A razão para estas respostas serem tão fortes é devido aos sobreviventes sentirem como se a experiência estivesse aprisionada em seus corpos e mentes. Foi algo tão horrível e doloroso que muitos apenas tentam esquecer ou evitar pensar no que ocorreu, algo muito comum entre sobreviventes de traumas. Em geral, oscilam entre tentativas de esquecer o ocorrido e entre serem assolados com recordações intensas do evento, reação completamente normal com duração de dias ou semanas. Mas quando uma mulher recebe apoio de sua família ou de outras pessoas, é possível passar a compreender suas reações e não sentir que ‘está enlouquecendo’.

A violência doméstica causa um trauma de Tipo II do transtorno de estresse pós-traumático (TEPT) e suas reações podem durar por muito tempo, até anos. Judith Herman considera sintomas psíquicos decorrentes do quadro as mudanças complexas de personalidade e/ou identidade, as mudanças na regulação do afeto e dos impulsos, somatização, dissociação, as mudanças na percepção do agressor, de si mesma, nas relações com os outros, na percepção do sentido da vida, em sua autoestima, seu espírito e o seu ser existencial.
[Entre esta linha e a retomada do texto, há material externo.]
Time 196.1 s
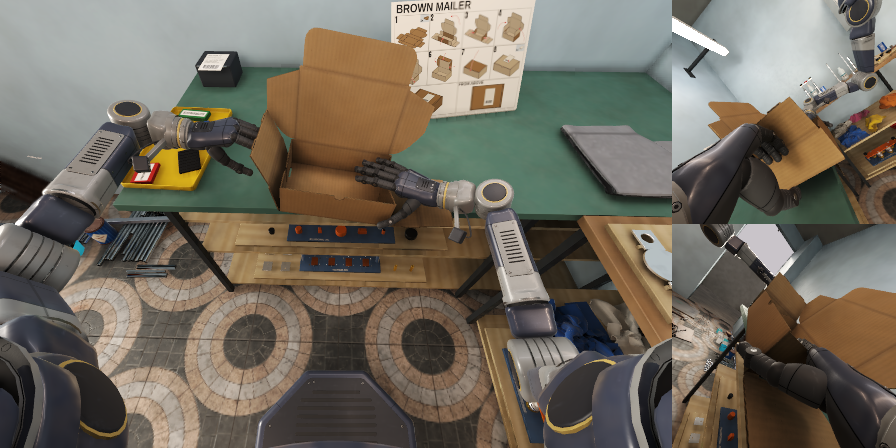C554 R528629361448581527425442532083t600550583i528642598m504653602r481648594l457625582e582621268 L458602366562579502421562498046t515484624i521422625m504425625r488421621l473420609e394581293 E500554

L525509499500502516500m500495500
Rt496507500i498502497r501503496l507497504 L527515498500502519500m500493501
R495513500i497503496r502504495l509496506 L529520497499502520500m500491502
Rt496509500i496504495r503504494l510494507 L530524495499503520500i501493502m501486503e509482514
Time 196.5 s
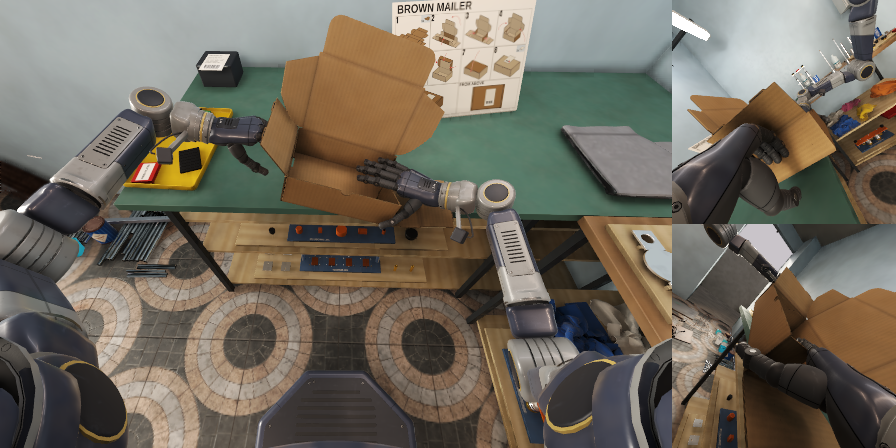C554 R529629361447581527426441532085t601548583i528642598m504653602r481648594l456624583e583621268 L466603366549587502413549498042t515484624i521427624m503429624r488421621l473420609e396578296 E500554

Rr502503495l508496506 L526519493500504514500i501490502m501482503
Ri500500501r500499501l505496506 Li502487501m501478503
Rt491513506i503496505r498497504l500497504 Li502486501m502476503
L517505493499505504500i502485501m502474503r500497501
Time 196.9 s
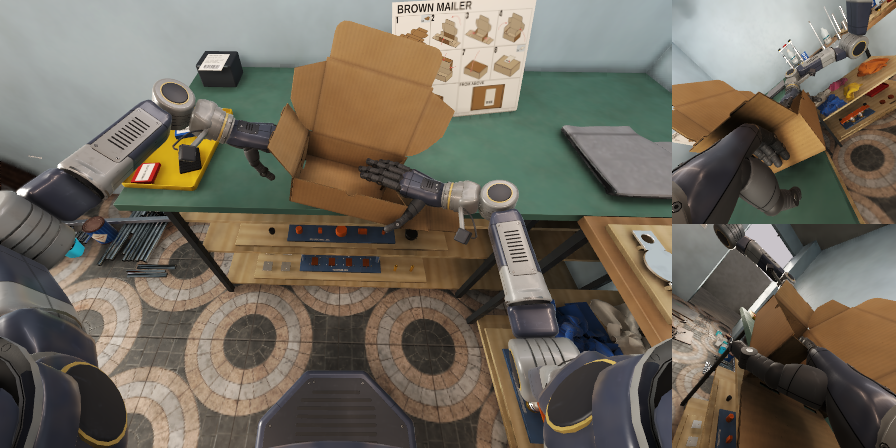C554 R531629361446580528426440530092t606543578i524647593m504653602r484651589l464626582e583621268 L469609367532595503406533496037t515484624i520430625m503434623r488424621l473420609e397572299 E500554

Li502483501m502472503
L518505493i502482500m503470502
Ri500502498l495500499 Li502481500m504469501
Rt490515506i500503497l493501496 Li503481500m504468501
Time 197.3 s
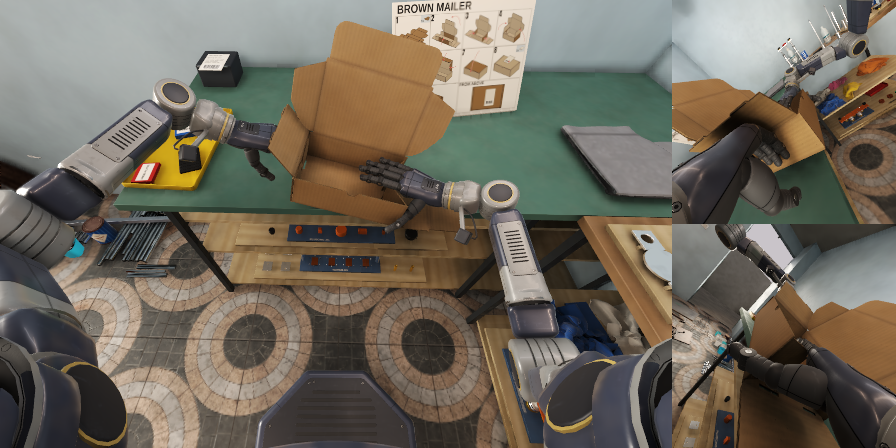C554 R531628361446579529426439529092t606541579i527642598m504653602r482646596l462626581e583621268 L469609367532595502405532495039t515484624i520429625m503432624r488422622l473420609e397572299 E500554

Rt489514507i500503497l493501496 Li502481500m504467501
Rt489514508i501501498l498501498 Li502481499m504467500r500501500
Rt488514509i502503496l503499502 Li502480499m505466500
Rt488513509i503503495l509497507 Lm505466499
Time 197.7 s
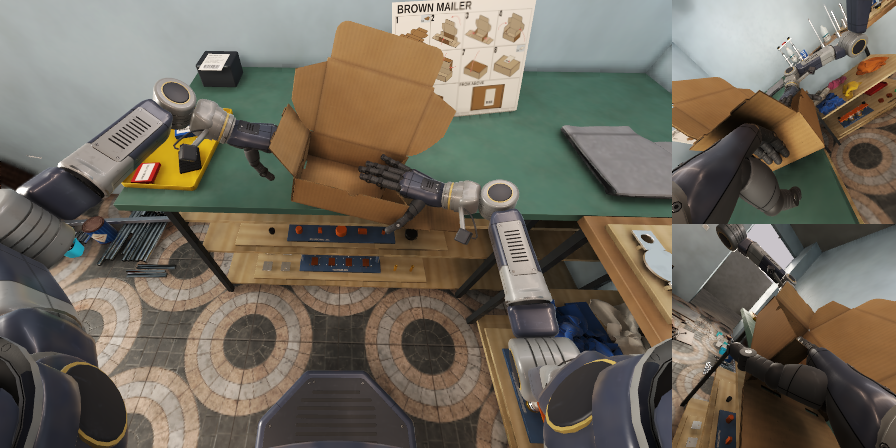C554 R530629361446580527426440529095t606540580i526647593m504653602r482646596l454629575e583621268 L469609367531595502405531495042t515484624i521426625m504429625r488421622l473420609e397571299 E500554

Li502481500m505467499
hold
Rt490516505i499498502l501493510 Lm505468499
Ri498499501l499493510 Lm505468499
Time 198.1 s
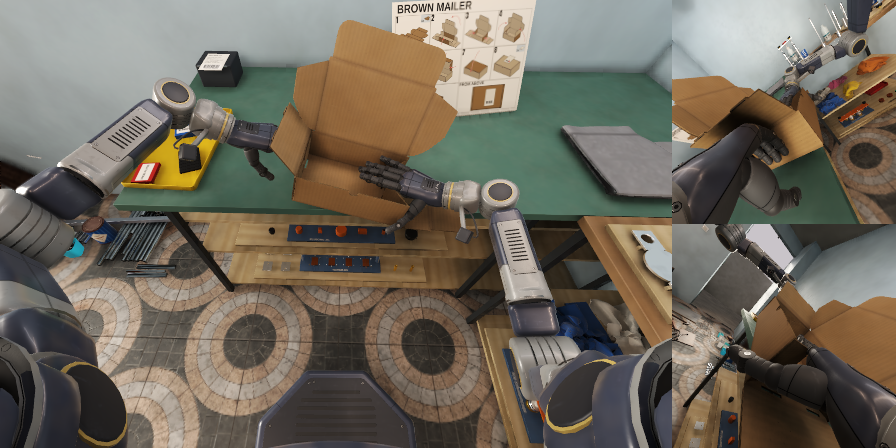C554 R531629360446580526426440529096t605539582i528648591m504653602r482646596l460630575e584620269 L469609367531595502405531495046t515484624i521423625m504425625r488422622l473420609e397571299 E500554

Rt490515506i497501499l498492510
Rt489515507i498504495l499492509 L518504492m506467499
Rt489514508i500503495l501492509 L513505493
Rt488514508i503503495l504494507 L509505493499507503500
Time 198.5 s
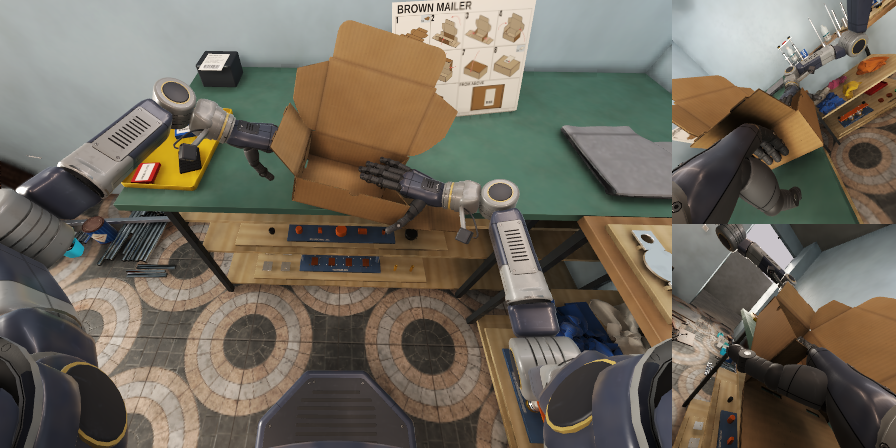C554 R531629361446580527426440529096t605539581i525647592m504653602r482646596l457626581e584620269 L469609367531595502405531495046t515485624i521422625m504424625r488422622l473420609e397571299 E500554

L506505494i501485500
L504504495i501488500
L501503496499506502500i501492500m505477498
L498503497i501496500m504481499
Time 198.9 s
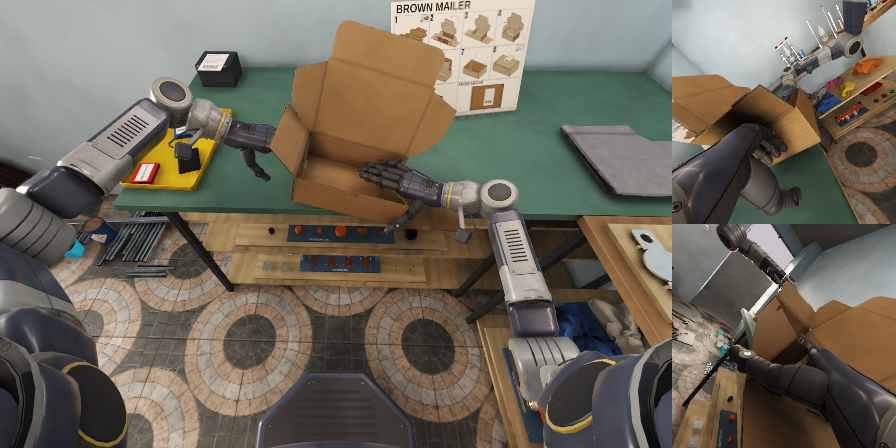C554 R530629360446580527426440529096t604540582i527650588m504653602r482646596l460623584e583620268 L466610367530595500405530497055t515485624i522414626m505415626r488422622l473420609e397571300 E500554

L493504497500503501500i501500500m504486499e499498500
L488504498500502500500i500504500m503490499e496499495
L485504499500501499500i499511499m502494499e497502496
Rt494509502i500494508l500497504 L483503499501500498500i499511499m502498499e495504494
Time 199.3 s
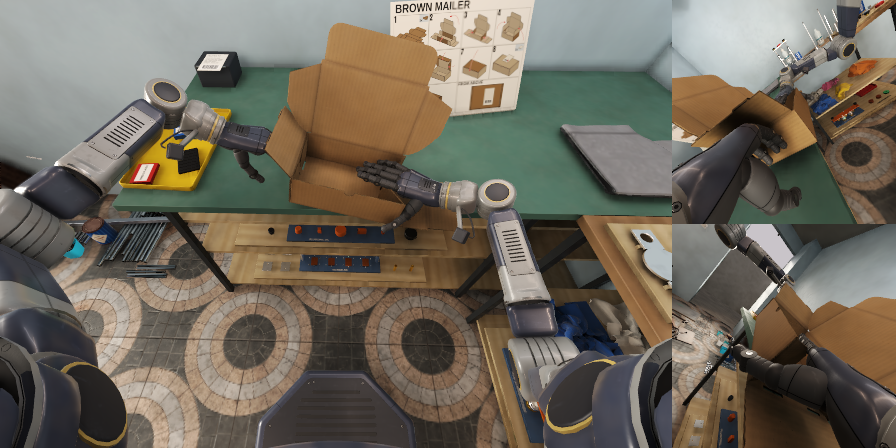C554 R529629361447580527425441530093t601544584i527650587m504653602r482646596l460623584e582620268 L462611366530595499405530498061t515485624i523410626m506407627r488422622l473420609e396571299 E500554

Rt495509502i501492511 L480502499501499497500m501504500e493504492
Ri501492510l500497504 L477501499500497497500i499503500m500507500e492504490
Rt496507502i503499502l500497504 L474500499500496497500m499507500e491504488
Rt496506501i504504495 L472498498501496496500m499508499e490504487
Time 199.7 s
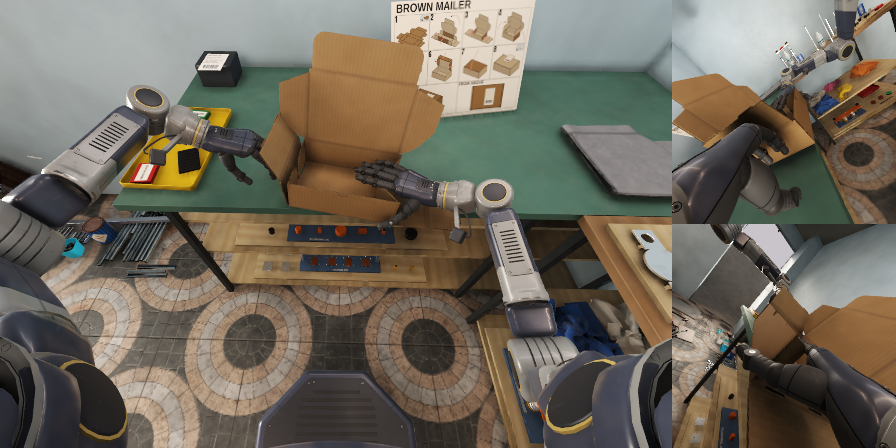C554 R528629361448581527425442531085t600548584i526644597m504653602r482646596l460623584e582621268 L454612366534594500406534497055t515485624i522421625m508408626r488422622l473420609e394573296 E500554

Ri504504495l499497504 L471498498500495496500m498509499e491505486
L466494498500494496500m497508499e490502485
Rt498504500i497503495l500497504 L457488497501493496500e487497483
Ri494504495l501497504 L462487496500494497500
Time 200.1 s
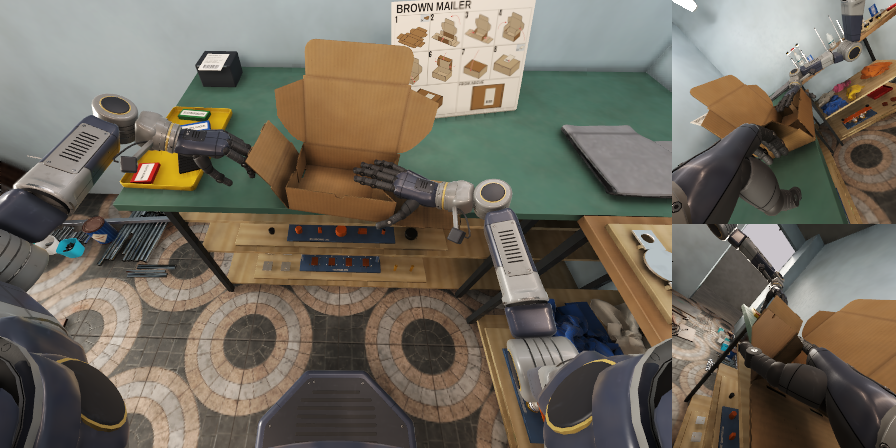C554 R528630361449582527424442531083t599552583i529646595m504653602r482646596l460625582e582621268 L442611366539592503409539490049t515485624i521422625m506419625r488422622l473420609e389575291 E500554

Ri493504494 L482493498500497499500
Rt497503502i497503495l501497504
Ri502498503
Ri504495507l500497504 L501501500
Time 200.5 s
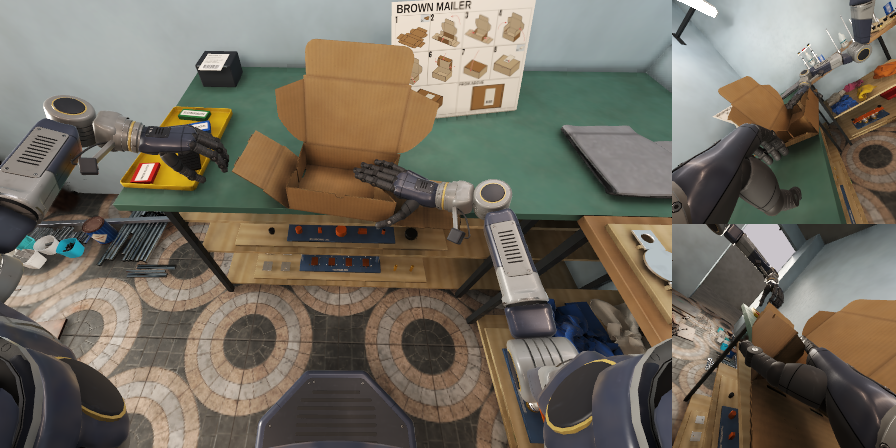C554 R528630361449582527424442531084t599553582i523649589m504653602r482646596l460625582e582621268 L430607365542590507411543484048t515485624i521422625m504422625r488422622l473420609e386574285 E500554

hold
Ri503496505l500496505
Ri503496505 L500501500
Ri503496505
Ocorrem também inúmeros sintomas físicos, pois corpo e mente estão intimamente conectados. Assim, podemos encontrar tais sintomas relacionados à parte do corpo exposta ao trauma, especialmente em casos de exposição a violência física. Outras podem ter problemas expressas em disfunções sexuais, mediante dores pélvicas crônicas, doenças de transmissão sexual, problemas musculares ou ósseos, dores crônicas e distúrbios funcionais. Vítimas de violação, em particular apresentam, dores de cabeça, desordens gastrointestinais e problemas menstruais. Gravidezes não desejadas, aborto natural ou induzido, bem como o risco de contrair o HIV também podem ser resultados de violência.

De fato, é um processo muito doloroso a ser enfrentado mesmo após o fim das experiências traumáticas anteriores. Mas resta-nos, enquanto profissionais, procurar identificar a situação traumática e nomeá-la como exemplificado inicialmente, à medida que o personagem associou o horário ao estresse traumático vivido com a chegada de seu pai bêbado. Freud, nesse sentido, já havia sinalizado a necessidade de realizar um movimento repetitivo, de relembrar, relembrar e relembrar na tentativa contínua de dominar o que um dia nos dominou em forma de trauma.